The elucidation of the molecular basis of angiogenesis remains a challenge because of the complex ECM-vascular cell interactions that must be temporally and spatially coordinated. Further examination of the signaling events transduced by cell adhesion molecules to the smooth muscle and endothelial cells will probably reveal mechanisms by which cells process cytokine or growth factor stimuli to effect changes in intracellular phosphorylation cascades, gene expression levels, and ECM-associated enzymatic activities. The coordinated response to these inputs may direct the processes of vascular cell invasion, migration, proliferation, and differentiation during angiogenesis.

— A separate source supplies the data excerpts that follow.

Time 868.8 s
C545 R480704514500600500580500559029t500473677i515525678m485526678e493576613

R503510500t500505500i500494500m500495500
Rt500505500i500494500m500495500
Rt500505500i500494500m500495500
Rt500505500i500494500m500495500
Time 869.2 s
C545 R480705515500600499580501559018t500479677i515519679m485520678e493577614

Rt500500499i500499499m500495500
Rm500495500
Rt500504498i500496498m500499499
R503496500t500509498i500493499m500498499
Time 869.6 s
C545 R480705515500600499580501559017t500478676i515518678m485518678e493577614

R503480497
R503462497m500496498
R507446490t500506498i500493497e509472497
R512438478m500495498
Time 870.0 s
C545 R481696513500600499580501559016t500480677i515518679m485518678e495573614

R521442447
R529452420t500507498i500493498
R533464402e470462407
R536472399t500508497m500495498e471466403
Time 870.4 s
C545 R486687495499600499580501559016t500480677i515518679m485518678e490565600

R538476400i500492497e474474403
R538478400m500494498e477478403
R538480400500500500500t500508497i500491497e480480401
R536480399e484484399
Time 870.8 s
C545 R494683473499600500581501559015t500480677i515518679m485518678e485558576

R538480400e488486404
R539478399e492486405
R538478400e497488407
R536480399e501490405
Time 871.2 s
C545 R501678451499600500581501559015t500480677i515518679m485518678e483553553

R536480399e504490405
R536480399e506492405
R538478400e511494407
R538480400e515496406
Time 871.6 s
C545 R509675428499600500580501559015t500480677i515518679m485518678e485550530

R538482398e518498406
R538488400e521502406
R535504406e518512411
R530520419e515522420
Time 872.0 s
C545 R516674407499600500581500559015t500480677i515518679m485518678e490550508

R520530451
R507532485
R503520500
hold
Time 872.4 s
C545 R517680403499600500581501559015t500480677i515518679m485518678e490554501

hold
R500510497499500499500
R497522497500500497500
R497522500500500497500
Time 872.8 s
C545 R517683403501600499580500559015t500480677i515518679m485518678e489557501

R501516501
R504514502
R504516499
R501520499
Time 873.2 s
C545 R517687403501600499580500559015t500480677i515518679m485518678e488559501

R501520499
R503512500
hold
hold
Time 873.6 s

Clinical trials are now ongoing to examine the effects of a humanized form of the anti-αvβ3 antibody, LM609 (Vitaxin) (Table 1). This antibody is being administered to late-stage cancer patients in a dose-escalation study. A second trial is now underway using a small cyclic peptide antagonist of both αvβ3 and αvβ5. Initial clinical results show these antagonists are not only safe but may be providing clinical benefit in a number of patients.